The priest would bring his own Mass set to celebrate the sacrament.

  Confessions would be heard in the parlour before Mass, and afterwards, when the sacraments were ended, the priests would be served their meal first, followed by a setting for the men, and finally the women would sit down to eat their food and chat and relax after all the excitement.

  Elizabeth’s two nearest neighbours had been helping her out since early morning, making sandwiches of ham and cold roast beef, and egg and onion. They had used shop-bought, sliced bread for the sandwiches, a rare treat, and Elizabeth had rapped Sean on the knuckles when she caught him stealing one. There were loaves of currant bread and brown bread cooling on the kitchen window. She’d borrowed extra teapots for the gallons of tea that would be made. There was a rich fruitcake she’d baked a month ago, and apple tarts and scones brought by neighbours and friends. Herself and Tom and the children had worked hard to have everything right, and Elizabeth permitted herself a small frisson of pride, knowing that when people spoke about the Station held in the Dunnes’ home they would not be found lacking.

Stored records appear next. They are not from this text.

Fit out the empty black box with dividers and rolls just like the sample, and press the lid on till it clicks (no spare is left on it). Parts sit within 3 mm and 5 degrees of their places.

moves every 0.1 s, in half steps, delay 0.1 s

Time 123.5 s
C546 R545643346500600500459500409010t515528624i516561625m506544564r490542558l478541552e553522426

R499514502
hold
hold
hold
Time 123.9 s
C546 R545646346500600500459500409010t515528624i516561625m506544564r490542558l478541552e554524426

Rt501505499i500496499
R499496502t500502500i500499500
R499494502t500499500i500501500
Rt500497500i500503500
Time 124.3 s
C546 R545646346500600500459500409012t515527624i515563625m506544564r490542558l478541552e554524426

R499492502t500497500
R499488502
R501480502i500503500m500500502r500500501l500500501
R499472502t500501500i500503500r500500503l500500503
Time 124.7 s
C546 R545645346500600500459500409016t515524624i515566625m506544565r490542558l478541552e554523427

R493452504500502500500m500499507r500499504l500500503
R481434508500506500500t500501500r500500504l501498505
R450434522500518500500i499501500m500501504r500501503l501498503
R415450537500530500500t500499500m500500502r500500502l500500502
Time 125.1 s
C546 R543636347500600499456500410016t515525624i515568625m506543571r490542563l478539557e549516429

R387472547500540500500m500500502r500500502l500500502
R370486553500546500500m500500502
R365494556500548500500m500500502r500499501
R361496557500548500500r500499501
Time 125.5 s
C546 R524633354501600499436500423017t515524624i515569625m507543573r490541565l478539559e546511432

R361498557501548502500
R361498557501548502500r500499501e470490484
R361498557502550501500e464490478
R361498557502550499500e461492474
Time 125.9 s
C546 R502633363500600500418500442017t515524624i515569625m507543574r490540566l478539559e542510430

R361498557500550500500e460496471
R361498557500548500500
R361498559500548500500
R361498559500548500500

  “Here they are,” she heard a shout. Hastily removing her apron, and patting her hair in place, Elizabeth went to the front door just in time to see the green car pull up in front of the gate. Nodding to her husband to follow her out, she went to greet the guests of honour.

  * * *

  “Thank God that’s all over,” Brigid declared, stretching out in the bed, exhausted after spending the day making tea, offering food to their guests, washing up the dozens of dirty cups and plates, and doing the final clearing up when everyone had gone. “We won’t have it again for another few years.”

  “I won’t be here for the next one, that’s for sure.” Imelda yawned and got into bed beside her. She’d rolled her chestnut hair in three curlers that gave her a side wave like Rita Hayworth’s.